Computers are incredibly literal and they cannot read your mind!

As humans we’re good at figuring out information when data is missing or distorted—if someone sends you a text saying that they’re “running 5 minutes latte”, you know that they’re not running with some weird time-based coffee but are instead running late. Computers can’t figure that out and they’d think you’re talking about a literal latte.

For example, in Exercise 5, you made a plot that shows the county of cheese types across country and animal milk types. You might try doing something like this, but it won’t work:

ggplot(
  cheeses_milk_country,
  aes(x = Total, y = Country, fill = "Animal type")
) +
  geom_col()
#> Error in `geom_col()`:
#> ! Problem while computing aesthetics.
#> ℹ Error occurred in the 1st layer.
#> Caused by error:
#> ! object 'Total' not found

That won’t work because:

  1. There’s no column named Total. It’s total with a lowercase t.
  2. There’s no column maed Country. It’s country with a lowercase c.
  3. There’s no column named Animal type. It’s called milk. Also, "Animal type" is in quotes, so even if there was a column named that, it wouldn’t fill the bars by the different animal types—it would make them all the same color. It needs to be fill = milk.

In the end, it needs to look like this:

ggplot(
  cheeses_milk_country,
  aes(x = total, y = country, fill = milk)
) +
  geom_col()

In this case, you started by telling R what you wanted, but it was wrong, so R is (kind of) telling you what to do to fix it.

Again, R can’t read your mind, so it won’t give you a message like “You used Animal type, but based on your data it looks like you might want to use the milk column instead.” Computers aren’t that smart. All it tells you is that the column you told it to use doesn’t exist. It’s your job to fix it somehow.

R does try to be more helpful when it can, though!

Like, let’s say you forget that you need to use + in between ggplot layers and you use a pipe (|>) instead (remember the difference here).

ggplot(
  cheeses_milk_country,
  aes(x = total, y = country, fill = milk)
) |>
  geom_col()

#> Error in `geom_col()`:
#> ! `mapping` must be created by `aes()`.
#> ✖ You've supplied a <ggplot2::ggplot> object.
#> ℹ Did you use `%>%` or `|>` instead of `+`?

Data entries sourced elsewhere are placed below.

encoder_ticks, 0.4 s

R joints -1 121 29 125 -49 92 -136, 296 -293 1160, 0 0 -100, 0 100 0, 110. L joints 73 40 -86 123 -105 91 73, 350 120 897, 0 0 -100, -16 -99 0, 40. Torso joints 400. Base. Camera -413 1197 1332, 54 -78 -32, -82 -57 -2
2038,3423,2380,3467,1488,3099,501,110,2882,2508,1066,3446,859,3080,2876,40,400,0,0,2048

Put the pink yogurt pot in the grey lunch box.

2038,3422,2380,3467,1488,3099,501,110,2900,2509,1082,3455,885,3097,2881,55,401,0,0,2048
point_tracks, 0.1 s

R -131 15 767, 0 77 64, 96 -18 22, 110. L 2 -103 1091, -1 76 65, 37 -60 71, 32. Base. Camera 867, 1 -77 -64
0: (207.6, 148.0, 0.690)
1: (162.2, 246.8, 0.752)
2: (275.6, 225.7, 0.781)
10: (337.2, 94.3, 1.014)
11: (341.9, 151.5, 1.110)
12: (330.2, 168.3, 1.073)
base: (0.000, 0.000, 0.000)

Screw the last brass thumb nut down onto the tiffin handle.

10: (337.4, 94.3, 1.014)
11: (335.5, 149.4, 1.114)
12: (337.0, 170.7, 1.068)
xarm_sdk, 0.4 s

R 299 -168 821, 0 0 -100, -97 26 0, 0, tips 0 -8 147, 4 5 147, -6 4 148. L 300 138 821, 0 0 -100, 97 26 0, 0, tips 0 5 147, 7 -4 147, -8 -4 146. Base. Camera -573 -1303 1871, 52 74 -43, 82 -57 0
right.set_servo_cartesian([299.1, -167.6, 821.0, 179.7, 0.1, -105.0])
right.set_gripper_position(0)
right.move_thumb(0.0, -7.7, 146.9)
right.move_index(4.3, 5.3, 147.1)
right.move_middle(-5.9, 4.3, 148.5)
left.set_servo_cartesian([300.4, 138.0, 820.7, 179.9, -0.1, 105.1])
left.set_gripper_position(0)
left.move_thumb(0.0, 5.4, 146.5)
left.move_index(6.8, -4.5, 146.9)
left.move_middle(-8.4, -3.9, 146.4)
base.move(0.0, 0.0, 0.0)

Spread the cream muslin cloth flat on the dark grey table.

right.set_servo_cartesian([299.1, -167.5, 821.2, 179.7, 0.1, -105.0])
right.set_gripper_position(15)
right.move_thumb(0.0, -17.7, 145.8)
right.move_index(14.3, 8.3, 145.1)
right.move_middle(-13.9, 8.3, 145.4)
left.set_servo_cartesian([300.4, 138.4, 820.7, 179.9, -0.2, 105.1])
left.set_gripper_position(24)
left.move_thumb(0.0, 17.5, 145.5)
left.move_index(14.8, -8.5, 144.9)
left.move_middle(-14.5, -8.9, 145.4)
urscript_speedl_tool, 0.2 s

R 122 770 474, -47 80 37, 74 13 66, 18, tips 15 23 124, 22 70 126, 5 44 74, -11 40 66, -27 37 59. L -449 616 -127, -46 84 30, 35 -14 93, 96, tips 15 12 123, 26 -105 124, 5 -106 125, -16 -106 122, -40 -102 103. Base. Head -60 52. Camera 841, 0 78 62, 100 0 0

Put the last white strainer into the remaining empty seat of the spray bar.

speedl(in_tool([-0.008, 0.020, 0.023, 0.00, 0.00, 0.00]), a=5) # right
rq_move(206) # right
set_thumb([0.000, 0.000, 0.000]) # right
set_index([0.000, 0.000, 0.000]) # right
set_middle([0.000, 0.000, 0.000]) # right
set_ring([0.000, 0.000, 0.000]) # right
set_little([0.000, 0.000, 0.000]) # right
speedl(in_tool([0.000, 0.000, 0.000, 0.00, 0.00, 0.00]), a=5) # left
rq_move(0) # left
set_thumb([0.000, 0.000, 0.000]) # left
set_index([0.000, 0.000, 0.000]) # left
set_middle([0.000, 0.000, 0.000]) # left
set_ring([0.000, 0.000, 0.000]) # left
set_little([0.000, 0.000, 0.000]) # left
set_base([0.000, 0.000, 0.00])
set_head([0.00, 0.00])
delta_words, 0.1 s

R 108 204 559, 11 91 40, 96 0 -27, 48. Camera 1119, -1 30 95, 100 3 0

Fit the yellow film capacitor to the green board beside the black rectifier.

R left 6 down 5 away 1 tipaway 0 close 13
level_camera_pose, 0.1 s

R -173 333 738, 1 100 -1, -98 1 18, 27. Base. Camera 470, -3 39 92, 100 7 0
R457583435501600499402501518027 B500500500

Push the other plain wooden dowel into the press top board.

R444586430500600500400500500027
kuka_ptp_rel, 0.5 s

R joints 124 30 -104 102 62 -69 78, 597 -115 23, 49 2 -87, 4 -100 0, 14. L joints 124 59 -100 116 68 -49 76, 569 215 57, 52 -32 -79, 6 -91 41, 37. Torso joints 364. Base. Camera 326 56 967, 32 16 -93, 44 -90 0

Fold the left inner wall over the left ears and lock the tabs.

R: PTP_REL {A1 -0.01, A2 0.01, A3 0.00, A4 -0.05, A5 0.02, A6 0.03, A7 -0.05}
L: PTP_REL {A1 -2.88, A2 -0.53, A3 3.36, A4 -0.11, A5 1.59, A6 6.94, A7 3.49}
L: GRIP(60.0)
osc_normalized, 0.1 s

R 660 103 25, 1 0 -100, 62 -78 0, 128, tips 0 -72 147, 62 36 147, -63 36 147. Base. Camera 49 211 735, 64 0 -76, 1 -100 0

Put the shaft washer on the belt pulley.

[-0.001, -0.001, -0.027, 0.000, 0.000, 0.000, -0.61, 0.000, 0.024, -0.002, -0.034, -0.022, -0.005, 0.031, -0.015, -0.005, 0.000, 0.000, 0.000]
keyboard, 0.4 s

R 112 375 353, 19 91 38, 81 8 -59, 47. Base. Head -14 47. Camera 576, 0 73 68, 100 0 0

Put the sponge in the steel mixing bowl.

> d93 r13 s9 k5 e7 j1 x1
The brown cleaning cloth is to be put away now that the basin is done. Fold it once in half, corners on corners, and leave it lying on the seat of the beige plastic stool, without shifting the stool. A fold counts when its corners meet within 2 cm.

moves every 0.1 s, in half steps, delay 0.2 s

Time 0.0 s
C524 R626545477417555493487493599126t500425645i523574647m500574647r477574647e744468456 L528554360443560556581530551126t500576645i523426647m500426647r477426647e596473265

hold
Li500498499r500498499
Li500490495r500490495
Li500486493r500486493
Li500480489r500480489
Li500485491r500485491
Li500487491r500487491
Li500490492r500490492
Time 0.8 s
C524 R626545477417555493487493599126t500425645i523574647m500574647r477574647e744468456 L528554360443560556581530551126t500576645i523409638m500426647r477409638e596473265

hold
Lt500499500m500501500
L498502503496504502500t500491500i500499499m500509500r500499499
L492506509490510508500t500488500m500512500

R will give you a cryptic error, but it will also give you a helpful hint: “Did you use %>% or |> instead of +?” That’s R trying to work with you—switch the |> to a + and you should be good to go!

In the end, you’re in charge—you’re telling R what you want it to do. But you have to tell it in a way that it understands. It’ll try to help where possible, but you still need to learn how to talk to it.

Do I really need to make fancy custom themes for every plot? Aren’t theme_bw() or theme_gray() just fine?

The built in default themes like theme_gray(), theme_bw(), theme_minimal() and so on are generally well designed and work well and it’s totally fine and normal to just use those, or use them with a little bit of minor modification. You’ll rarely need to spend tons of time tinkering with {ggThemeAssist} to make a completely new theme for every plot you make.

In the majority of my own work, I’ll just use theme_minimal() or theme_bw() or theme_light() with a few little changes. Like, here’s a plot with theme_bw():

ggplot(penguins, aes(x = body_mass, fill = species)) +
  geom_histogram(binwidth = 250, color = "white") +
  guides(fill = "none") +
  labs(title = "Penguin weights", subtitle = "Separated by species") +
  facet_wrap(vars(species), ncol = 1) +
  theme_bw()

That’s all great, but I have a few tiny design quibbles with it:

  • There’s not a lot of contrast in the title area—it’d be nice if things were bold or something
  • There’s not a lot of contrast in alignments. The panel titles and axis titles are centered while the plot title and subtitle are left aligned

To fix that, I make a couple little adjustments:

  • Make the title bold
  • Make the subtitle gray
  • Align the x-axis title to the left
  • Align the y-axis title to the top
  • Align the strip text to the left
ggplot(penguins, aes(x = body_mass, fill = species)) +
  geom_histogram(binwidth = 250, color = "white") +
  guides(fill = "none") +
  labs(title = "Penguin weights", subtitle = "Separated by species") +
  facet_wrap(vars(species), ncol = 1) +
  theme_bw() +
  theme(
    plot.title = element_text(face = "bold"),
    plot.subtitle = element_text(color = "gray50"),
    axis.title.x = element_text(hjust = 0),
    axis.title.y = element_text(hjust = 1),
    strip.text = element_text(hjust = 0)
  )

Now there’s good repetition with the alignments and good contrast in the title area.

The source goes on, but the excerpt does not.